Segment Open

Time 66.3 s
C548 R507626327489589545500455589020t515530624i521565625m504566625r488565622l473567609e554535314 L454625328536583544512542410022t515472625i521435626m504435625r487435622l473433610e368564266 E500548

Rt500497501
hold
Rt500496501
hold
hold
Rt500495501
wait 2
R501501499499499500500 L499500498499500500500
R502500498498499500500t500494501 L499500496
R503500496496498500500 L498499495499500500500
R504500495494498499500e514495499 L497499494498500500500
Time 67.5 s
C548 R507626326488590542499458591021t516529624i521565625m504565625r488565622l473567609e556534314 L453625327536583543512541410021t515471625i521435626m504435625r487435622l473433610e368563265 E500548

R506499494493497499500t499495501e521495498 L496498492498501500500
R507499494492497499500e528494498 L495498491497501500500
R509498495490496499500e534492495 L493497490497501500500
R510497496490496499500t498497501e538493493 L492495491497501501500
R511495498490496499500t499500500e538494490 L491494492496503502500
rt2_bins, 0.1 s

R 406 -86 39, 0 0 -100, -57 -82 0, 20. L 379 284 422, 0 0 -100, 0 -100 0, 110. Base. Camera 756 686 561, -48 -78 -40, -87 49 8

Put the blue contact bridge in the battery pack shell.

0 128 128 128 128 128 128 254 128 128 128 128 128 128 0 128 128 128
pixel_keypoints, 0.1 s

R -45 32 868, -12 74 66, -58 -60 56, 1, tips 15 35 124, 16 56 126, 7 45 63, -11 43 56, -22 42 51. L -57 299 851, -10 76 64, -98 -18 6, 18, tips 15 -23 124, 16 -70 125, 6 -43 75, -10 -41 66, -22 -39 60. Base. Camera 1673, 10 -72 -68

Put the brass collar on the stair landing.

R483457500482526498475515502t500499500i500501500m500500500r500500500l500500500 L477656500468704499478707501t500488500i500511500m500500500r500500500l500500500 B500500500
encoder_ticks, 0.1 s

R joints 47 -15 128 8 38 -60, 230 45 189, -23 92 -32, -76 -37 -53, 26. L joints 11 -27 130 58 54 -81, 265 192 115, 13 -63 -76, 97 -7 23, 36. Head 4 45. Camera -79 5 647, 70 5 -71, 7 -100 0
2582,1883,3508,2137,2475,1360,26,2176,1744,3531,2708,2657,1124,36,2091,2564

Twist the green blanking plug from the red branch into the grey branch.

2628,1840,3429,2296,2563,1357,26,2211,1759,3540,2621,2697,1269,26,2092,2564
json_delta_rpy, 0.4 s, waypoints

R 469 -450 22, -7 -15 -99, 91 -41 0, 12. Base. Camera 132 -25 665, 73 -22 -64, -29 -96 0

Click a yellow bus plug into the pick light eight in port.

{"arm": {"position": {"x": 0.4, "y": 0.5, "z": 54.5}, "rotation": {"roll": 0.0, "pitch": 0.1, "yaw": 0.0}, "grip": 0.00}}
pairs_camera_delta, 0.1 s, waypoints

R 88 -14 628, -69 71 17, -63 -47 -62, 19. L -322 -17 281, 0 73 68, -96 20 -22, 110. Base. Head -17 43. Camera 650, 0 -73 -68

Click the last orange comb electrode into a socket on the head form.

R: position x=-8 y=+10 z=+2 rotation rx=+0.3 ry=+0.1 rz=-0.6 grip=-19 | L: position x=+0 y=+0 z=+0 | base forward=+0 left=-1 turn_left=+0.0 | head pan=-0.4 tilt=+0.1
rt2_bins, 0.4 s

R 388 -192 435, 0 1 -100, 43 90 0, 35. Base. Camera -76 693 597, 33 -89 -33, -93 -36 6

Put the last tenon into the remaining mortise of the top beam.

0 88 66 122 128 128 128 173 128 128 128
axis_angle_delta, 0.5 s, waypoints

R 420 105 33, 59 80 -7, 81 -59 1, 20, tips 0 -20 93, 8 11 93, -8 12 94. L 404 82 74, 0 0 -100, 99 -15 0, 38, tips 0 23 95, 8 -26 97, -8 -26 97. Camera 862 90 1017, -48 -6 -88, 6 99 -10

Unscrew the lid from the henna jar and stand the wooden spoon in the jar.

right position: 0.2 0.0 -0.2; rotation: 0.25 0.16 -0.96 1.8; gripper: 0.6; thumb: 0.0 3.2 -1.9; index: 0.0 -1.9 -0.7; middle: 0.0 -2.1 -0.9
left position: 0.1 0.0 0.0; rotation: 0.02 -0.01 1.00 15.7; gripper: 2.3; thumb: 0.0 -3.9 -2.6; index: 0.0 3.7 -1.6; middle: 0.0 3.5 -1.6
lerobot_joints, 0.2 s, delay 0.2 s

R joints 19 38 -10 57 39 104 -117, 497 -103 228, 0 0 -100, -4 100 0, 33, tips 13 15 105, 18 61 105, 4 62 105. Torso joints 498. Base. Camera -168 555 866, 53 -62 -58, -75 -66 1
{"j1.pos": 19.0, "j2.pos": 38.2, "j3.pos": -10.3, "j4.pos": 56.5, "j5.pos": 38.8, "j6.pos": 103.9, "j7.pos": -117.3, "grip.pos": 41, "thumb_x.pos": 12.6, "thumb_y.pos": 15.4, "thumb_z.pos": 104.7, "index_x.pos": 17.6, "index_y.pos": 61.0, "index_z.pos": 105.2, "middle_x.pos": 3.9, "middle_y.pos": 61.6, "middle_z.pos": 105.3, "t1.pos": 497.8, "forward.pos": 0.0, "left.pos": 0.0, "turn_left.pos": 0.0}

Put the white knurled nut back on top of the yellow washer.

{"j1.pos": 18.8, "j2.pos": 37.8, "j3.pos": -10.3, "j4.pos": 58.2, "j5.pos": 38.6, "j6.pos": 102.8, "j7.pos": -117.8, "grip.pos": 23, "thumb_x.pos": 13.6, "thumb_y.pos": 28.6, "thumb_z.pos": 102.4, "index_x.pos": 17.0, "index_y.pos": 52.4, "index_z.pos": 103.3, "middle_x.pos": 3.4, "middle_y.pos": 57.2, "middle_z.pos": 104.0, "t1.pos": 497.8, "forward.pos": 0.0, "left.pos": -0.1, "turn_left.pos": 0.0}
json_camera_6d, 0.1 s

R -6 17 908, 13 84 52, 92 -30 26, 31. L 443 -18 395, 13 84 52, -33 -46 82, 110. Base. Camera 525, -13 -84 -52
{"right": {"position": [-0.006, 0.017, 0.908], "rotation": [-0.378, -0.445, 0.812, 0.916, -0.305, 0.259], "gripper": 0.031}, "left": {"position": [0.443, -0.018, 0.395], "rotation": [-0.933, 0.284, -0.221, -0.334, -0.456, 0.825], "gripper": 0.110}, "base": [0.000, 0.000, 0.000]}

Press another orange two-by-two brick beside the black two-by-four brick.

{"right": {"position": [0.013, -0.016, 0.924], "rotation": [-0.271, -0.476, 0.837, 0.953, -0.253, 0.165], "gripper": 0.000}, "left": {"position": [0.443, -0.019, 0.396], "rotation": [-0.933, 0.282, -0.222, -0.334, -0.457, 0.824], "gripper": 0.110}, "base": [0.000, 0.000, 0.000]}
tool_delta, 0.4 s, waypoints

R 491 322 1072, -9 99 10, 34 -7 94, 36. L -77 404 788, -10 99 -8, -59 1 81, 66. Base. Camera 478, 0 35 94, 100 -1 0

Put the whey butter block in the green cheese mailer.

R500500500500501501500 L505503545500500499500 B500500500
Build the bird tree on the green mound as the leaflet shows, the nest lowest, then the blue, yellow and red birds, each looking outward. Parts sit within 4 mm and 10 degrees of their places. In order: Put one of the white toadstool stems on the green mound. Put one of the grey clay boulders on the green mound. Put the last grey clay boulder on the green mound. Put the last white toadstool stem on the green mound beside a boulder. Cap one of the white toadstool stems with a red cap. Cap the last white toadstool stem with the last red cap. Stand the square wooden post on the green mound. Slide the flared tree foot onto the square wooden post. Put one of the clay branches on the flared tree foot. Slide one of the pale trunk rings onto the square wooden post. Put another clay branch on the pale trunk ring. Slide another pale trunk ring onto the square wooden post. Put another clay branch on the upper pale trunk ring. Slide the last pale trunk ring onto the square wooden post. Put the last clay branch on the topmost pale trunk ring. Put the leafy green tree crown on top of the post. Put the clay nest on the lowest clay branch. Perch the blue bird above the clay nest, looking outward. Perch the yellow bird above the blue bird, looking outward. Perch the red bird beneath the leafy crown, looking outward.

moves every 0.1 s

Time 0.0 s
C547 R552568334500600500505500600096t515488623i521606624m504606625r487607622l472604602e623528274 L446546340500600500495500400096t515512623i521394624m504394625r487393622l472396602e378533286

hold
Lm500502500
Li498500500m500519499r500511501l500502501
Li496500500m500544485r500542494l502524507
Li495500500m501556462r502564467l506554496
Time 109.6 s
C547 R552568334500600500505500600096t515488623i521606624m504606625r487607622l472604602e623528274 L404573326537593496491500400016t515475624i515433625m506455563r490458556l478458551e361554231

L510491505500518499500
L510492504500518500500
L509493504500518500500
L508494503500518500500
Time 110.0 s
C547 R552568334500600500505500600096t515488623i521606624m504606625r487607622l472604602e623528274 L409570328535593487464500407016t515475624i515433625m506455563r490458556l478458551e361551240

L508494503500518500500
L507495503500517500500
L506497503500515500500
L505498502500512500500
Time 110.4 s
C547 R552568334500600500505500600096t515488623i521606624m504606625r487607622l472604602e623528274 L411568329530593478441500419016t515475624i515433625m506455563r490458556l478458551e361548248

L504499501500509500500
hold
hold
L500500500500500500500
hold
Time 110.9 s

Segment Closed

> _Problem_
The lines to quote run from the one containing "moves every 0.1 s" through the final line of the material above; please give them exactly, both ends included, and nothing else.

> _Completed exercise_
moves every 0.1 s

Time 0.0 s
C547 R552568334500600500505500600096t515488623i521606624m504606625r487607622l472604602e623528274 L446546340500600500495500400096t515512623i521394624m504394625r487393622l472396602e378533286

hold
Lm500502500
Li498500500m500519499r500511501l500502501
Li496500500m500544485r500542494l502524507
Li495500500m501556462r502564467l506554496
Time 109.6 s
C547 R552568334500600500505500600096t515488623i521606624m504606625r487607622l472604602e623528274 L404573326537593496491500400016t515475624i515433625m506455563r490458556l478458551e361554231

L510491505500518499500
L510492504500518500500
L509493504500518500500
L508494503500518500500
Time 110.0 s
C547 R552568334500600500505500600096t515488623i521606624m504606625r487607622l472604602e623528274 L409570328535593487464500407016t515475624i515433625m506455563r490458556l478458551e361551240

L508494503500518500500
L507495503500517500500
L506497503500515500500
L505498502500512500500
Time 110.4 s
C547 R552568334500600500505500600096t515488623i521606624m504606625r487607622l472604602e623528274 L411568329530593478441500419016t515475624i515433625m506455563r490458556l478458551e361548248

L504499501500509500500
hold
hold
L500500500500500500500
hold
Time 110.9 s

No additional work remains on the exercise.